5. Formulating Offer Intelligence
Unlike a predictive analytics platform, CRM systems cannot recommend specific offers that are unique to customer spending habits. This is a huge downside in my opinion. It is very difficult to maintain and engage repeat customers without knowing what they want. CRM solutions are mainly a lead management system but, let’s be honest, who wants leads when you can have buyers?
“Predictive analytics not only analyze customer actions and habits but also ‘learns’ as it goes,” notes Lang. “For instance, when an online offer is sent out to customers, or even different offers sent to varying customer segments, a predictive analytics platform can tell you who opened a particular offer, who clicked through on that offer, who redeemed that offer and, when they did, how much that customer spent—including any upsells. The data can also be finely filtered down further to key metrics like which date and day of the week a customer redeemed a particular offer. With the rich data predictive analytics provides, customers can be sent highly meaningful offers tailored specifically to their needs and, as a result, companies can more readily build stronger customer relationships that bolster the bottom line.”
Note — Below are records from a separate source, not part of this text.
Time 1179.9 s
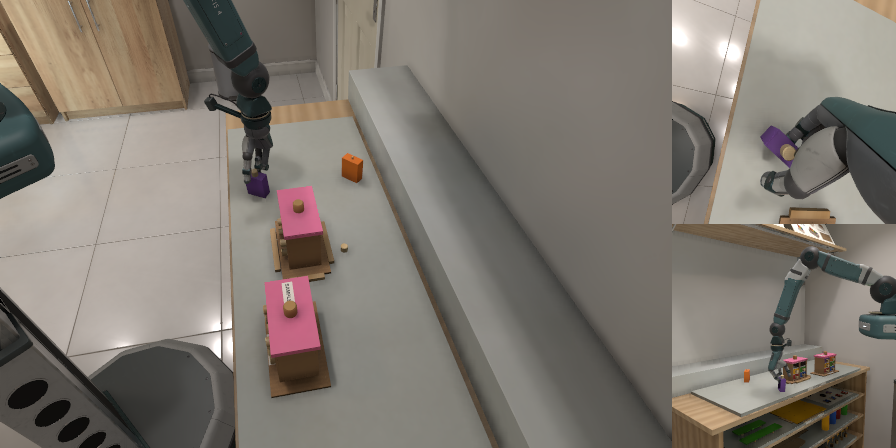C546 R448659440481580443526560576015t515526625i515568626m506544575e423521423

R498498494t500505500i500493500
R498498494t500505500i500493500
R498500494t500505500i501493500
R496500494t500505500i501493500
Lack of quality data is usually the greatest barrier a sales-driven organization can face when deciding to implement predictive analytics. Lang underscores that “getting the most out of a predictive analytics platform requires there is actually available data on customer spending habits, the attributes of the products or services they’re buying (other than the ‘people who buy this also but this’ type of model), date ranges of their spending, and how much they spend on an average.” Some demographic information wouldn’t hurt, either, he says. “If it’s really good, the predictive analytics platform will automatically track all your customer actions from start to finish. And, although it can be very difficult to find in current predictive analytics software, a really good system will also automatically capture this data for you to automatically create unique profiles of your individual customers.”
With predictive analytics weaponry in your proverbial sales arsenal, it’s apparently a more than reasonable expectation to grow sales revenue and overall company profitability in kind.